The Kentucky Supreme Court applied the test for sufficiency of the evidence set forth in Commonwealth v. Benham, 816 S.W. 2d. 186 (Ky. 1991). Benham asks whether the evidence is sufficient for "a reasonable juror to believe beyond a reasonable doubt that the defendant is guilty...." Id. at 1887. The federal test set forth in Jackson v. Virginia, 443 U.S. 307 (1979) is whether, based on the evidence, "any rational trier of fact could have found the essential elementsof the crime beyond a reasonable doubt." Id. at 319. The Magistrate Judge correctly concluded that nothing in the state court opinion suggested any variance from the Jackson standard in ruling on Olson's claim. Additionally, as the Magistrate Judge noted, a number of courts in this Circuit have found an application of the Benham standard to be substantially equivalent to that of Jackson, such that the Kentucky Supreme Court adjudicated both the state and federal sufficiency of the evidence claims. DE 20 at 6. Bowen v. Haney, 622 F. Supp. 2d 516, 547 (W.D. Ky. 2008) (This Court finds no indication that the Kentucky Supreme court departed from the Jackson test for insufficiency of the evidence in applying Benham); Longwell v. Arnold, 559 F. Supp. 2d 759, 767 (E.D. Ky. 2008) (The Supreme Court of Kentucky applied a similar standard as the Supreme Court used in Jackson....); Hodge v. Haeberlin, No. 04-cv-185-KKC, 2006 WL 1895526 at *39 (E.D. Ky. June 10, 2006) ("The words of the Supreme Court of Kentucky [citing Benham] clearly mirror the constitutional standards set by the Supreme Court of the United States."); see also Matthews v. Parker, 651 F.3d 489, 503 n. 3 (6th Cir. 2011) (noting that the analysis for a failure to direct a verdict and an insufficiency of the evidence claim are "materially identical" and that both Benham and Jackson "scrutinize whether any rational trier of fact would find the element in question beyond a reasonable doubt."), rev'd on other grounds, Parker v. Matthews, ___ U.S. ___, 2012 WL 2076341 (June 11, 2012).

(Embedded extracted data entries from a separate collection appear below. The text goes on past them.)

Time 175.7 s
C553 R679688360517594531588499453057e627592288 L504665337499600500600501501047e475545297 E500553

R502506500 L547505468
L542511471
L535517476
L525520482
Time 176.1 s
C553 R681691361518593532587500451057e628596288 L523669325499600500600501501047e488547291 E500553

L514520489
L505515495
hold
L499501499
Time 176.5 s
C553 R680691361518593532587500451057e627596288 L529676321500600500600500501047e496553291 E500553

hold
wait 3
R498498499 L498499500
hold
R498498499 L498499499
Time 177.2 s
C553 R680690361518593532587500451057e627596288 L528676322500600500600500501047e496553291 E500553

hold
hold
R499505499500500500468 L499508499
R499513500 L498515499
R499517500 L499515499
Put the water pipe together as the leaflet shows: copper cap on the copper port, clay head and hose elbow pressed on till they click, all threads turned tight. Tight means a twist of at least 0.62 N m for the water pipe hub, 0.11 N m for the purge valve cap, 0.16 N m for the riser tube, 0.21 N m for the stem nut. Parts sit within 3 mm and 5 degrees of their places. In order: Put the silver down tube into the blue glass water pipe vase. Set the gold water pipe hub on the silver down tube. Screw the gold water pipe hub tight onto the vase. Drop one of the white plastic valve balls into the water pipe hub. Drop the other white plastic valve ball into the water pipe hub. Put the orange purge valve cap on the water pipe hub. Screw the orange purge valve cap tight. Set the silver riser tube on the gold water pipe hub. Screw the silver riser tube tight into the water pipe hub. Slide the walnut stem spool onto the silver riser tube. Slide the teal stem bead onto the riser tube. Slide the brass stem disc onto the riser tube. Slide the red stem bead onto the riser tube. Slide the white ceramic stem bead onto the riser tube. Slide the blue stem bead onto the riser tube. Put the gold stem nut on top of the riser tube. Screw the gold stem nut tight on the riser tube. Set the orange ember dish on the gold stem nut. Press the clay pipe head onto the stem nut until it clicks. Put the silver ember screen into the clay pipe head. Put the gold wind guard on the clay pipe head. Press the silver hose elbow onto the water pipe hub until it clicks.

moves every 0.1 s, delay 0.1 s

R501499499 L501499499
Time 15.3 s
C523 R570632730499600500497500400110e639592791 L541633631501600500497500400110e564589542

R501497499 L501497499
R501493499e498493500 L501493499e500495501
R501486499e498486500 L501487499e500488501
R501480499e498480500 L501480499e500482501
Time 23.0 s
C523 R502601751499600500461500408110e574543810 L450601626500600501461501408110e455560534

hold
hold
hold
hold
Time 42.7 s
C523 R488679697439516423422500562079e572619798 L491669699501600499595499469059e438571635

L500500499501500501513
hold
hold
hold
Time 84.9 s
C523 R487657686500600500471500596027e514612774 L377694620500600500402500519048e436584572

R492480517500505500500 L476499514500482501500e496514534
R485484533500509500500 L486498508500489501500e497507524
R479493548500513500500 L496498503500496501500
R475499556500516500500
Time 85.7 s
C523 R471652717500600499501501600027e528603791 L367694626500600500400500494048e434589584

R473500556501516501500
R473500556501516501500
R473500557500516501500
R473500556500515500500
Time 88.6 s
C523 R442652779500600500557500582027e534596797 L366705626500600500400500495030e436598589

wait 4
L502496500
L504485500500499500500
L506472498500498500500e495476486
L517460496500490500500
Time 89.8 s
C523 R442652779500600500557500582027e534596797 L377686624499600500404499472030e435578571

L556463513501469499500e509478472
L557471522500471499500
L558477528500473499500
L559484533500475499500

B. Sufficiency of the Evidence

Next, Olson argues that the "Magistrate Judge did not correctly apply Jackson to the facts of this case." DE 23 at 54. The Supreme Court recently reiterated that sufficiency of the evidence claims "face a high bar in federal habeas proceedings because they are subject to two layers of judicial deference. First, on direct appeal, 'it is the responsibility of the jury - not the court - to decide what conclusions should be drawn from evidence admitted at trial. A reviewing court may set aside the jury's verdict on the ground of insufficient evidence only if no rational trier of fact could have agreed with the jury.'" Coleman v. Johnson, ___ U.S. ___, 132 S.Ct. 2060, 2062 (2012),(quoting Cavazos v. Smith, 565 U.S. 1, ___, 132 S.Ct. 2, 4 (2011)). "And second, on habeas review, 'a federal court may not overturn a state court decision rejecting a sufficiency of the evidence challenge simply because the federal court disagrees with the state court. The federal court instead may do so only if the state court decision was "objectively unreasonable."'" Id. (quoting Renico v. Lett, 559 U.S. ___, ___, 130 S.Ct. 1855, 1862 (2010)). See also Nali v. Phillips, 681 F.3d 837, 841 (6th Cir. 2012) (The Jackson "standard requires deference to the jury's verdict and to the state court's review of that verdict."). The Magistrate Judge correctly applied the Jackson standard and AEDPA deference when considering Olson's challenges to the evidence.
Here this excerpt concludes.